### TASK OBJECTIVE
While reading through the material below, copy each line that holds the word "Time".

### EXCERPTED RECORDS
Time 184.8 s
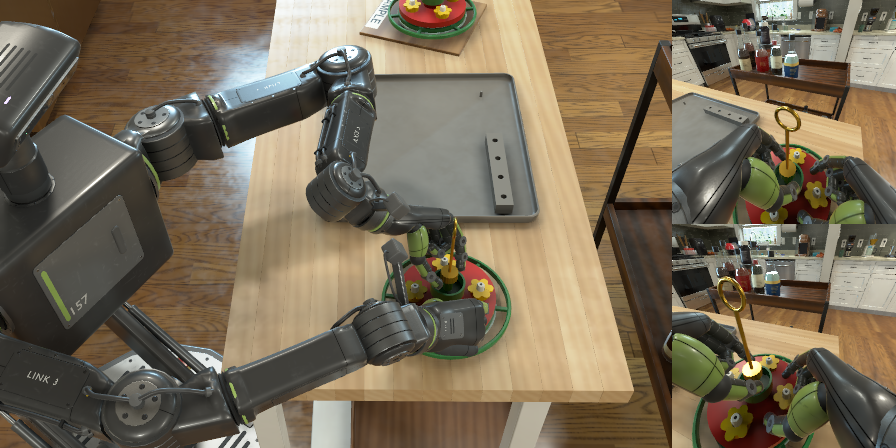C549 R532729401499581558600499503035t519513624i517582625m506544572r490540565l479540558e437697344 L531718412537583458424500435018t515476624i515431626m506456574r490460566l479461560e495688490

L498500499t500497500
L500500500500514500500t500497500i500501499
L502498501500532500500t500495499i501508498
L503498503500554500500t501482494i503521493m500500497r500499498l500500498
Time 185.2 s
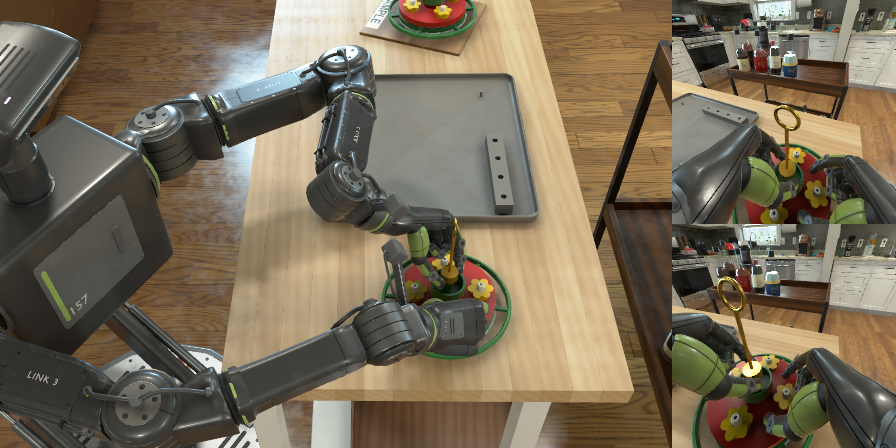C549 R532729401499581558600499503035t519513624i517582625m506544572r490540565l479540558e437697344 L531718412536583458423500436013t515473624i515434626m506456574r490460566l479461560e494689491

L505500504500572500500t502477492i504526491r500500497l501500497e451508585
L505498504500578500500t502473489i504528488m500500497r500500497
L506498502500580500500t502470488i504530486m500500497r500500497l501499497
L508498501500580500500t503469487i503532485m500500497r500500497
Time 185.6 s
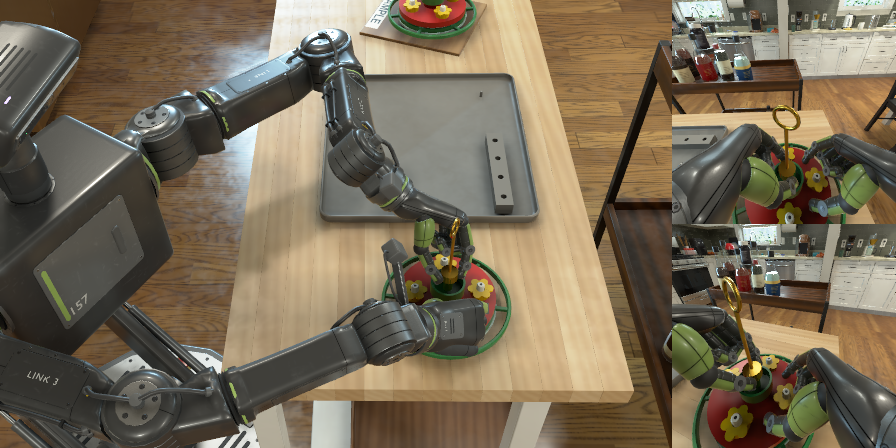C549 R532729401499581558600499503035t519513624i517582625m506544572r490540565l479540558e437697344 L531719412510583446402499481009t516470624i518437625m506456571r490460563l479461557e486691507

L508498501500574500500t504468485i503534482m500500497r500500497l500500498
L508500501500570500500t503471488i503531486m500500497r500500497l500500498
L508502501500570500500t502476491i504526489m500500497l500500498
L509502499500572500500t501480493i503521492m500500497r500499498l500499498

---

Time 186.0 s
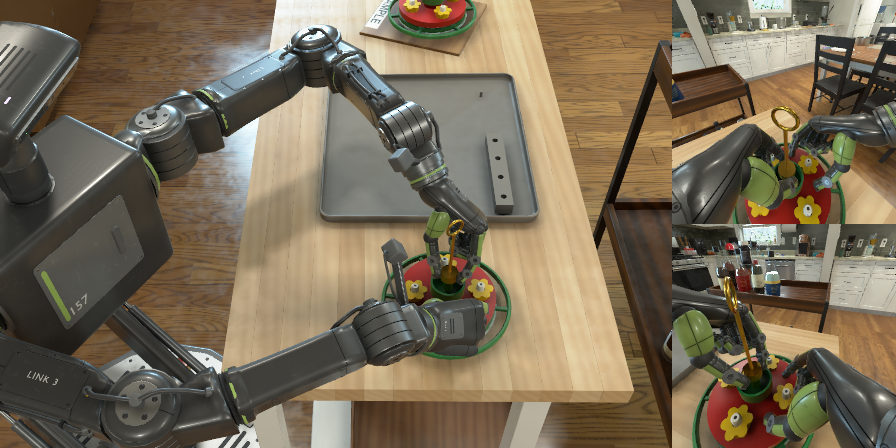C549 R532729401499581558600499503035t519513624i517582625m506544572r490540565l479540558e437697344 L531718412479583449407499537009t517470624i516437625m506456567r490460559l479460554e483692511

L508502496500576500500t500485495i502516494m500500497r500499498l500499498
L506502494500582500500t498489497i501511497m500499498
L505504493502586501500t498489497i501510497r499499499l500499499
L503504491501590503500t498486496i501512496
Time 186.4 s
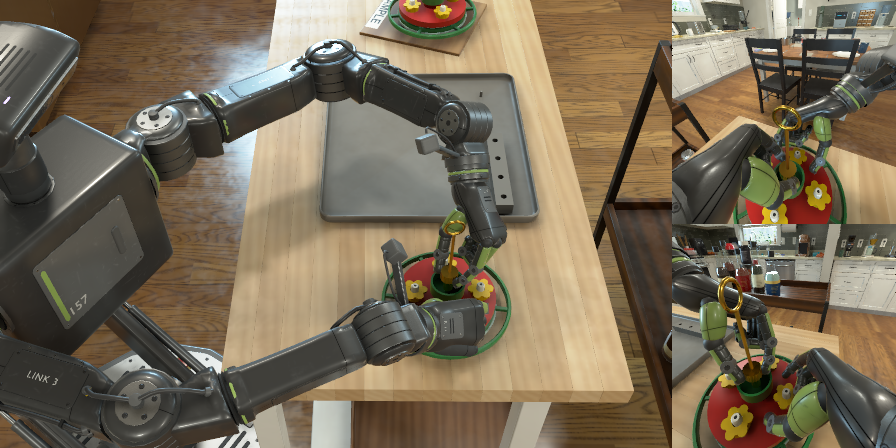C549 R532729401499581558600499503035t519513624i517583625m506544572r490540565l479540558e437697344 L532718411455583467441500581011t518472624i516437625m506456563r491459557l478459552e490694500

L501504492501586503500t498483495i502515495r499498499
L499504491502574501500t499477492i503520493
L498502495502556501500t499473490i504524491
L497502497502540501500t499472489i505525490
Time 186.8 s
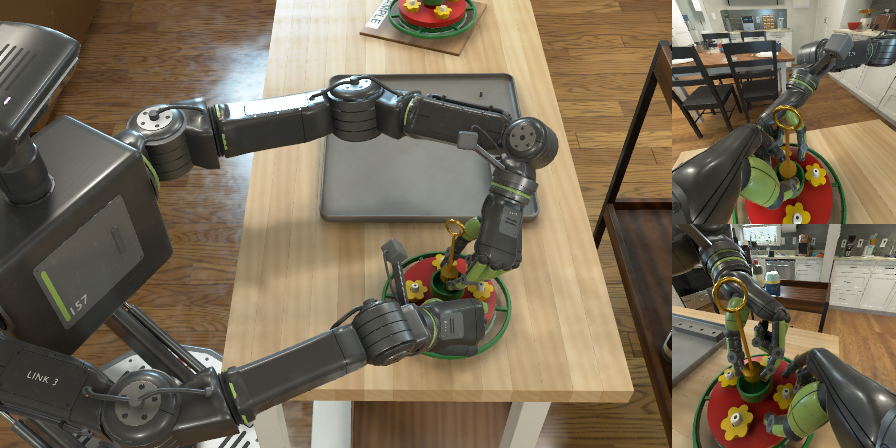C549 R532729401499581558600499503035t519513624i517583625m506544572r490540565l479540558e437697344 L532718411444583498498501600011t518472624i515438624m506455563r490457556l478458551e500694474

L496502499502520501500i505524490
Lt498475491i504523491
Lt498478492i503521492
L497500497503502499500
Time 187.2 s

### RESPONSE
Time 184.8 s
Time 185.2 s
Time 185.6 s
Time 186.0 s
Time 186.4 s
Time 186.8 s
Time 187.2 s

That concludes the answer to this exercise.